Thames Water has taken urgent steps to address concerns of collapse by assembling a team of financial experts for restructuring talks, per The Guardian. This is amidst mounting fears regarding its parent company's financial stability.
A report from VCPost indicates that investors have declined to invest additional funds into Thames Water to secure its short-term cash flow, prompting the company to seek assistance from City advisers, including Teneo and Rothschild, to explore potential financing options.
This move comes after the parent company, Kemble Water Group, ceased emergency funding amid disputes with the industry regulator over proposed bill increases, which amount to over 40%.
Thames Water's Debt: What Could Happen?
With over £18 billion ($19 billion) in debt and a looming £190m ($204 million) loan repayment deadline, concerns have intensified regarding Kemble's solvency, potentially leading to government intervention or special administration for Thames Water.
"Now Thames Water customers are facing the worst of all worlds, with water bills set to skyrocket while local rivers are ruined by sewage.
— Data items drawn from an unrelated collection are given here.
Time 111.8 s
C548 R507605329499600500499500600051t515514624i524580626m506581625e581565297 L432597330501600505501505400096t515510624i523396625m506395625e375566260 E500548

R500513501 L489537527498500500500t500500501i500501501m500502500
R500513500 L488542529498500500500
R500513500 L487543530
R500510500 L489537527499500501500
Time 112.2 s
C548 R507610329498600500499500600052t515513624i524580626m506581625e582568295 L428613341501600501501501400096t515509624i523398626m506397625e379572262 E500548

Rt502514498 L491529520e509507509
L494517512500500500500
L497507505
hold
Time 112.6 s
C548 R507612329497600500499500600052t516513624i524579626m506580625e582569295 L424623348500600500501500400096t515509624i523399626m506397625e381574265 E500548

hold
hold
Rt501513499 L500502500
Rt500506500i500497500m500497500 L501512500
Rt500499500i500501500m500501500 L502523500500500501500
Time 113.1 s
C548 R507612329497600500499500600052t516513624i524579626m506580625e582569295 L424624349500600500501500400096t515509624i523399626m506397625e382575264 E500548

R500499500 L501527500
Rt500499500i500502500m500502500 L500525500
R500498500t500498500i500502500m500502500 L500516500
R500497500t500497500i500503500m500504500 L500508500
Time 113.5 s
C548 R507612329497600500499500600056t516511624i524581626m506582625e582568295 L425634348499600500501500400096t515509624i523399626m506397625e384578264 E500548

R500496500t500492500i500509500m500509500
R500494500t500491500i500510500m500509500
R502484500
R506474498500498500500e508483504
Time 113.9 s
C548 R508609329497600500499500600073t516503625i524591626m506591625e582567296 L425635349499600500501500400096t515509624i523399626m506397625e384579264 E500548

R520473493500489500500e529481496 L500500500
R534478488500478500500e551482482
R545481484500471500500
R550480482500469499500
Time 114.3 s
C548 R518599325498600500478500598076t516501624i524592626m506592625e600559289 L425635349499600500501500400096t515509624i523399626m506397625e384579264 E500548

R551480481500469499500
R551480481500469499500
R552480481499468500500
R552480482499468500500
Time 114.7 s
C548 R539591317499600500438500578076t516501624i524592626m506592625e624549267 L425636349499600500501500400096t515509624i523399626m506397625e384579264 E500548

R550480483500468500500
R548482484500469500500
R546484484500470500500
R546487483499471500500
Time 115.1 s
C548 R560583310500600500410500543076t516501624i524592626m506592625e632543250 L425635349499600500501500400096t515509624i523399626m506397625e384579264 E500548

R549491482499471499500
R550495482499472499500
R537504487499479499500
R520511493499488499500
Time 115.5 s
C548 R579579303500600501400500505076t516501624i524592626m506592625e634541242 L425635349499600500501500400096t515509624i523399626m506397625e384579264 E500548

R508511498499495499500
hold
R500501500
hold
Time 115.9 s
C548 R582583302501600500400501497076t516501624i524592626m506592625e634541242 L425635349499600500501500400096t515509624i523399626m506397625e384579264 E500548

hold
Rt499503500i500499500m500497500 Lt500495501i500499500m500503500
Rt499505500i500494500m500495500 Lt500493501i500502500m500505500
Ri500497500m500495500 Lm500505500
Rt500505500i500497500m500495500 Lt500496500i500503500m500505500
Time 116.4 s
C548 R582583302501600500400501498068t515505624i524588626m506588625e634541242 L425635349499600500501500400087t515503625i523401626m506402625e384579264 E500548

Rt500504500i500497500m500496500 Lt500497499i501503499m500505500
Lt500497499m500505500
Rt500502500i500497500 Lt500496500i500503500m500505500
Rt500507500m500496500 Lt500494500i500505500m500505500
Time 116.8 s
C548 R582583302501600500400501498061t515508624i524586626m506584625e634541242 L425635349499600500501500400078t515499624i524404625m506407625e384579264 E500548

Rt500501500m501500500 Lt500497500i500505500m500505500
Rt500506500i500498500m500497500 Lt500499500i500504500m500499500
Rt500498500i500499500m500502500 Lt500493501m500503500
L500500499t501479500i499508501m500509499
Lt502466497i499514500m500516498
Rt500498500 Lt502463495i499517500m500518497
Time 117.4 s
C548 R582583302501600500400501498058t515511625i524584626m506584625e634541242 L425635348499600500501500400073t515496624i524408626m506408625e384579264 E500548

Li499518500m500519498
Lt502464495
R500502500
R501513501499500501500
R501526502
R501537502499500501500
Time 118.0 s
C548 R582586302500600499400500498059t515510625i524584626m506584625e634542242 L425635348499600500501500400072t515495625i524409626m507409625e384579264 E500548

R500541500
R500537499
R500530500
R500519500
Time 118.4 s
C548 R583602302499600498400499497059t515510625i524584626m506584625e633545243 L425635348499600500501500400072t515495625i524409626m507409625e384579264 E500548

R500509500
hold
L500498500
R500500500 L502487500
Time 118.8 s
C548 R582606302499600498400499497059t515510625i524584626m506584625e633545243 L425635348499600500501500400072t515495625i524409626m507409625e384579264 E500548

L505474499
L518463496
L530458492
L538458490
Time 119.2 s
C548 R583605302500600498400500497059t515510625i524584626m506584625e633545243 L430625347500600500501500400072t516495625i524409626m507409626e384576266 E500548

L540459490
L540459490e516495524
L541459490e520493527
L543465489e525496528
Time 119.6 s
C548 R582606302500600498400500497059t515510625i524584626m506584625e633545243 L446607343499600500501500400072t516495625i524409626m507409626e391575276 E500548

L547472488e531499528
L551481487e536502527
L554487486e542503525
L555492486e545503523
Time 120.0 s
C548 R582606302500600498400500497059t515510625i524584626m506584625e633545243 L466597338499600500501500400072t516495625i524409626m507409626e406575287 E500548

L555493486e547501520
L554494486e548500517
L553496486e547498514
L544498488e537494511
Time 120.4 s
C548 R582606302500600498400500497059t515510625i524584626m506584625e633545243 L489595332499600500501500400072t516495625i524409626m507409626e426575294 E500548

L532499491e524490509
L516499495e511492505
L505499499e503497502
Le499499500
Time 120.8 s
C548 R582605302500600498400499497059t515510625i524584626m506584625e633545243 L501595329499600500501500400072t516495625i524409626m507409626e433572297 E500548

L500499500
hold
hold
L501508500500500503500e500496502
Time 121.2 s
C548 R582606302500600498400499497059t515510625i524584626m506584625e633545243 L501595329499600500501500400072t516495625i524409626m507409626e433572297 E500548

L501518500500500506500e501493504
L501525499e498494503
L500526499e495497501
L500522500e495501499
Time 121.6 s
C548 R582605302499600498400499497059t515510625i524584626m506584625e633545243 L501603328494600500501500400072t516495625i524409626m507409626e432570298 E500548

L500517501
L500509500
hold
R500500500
Ministers must step in before it's too late," said Sarah Olney MP, a spokesperson of the Liberal Democrat Treasury.
Despite Thames Water's reassurance of adequate cash reserves until 2025, uncertainties persist, prompting calls from politicians and campaigners for urgent action to safeguard customer interests and environmental concerns.
Thames Water and Kemble declined to provide further comments. The government and industry regulator, Ofwat, have also refrained from issuing statements on the matter.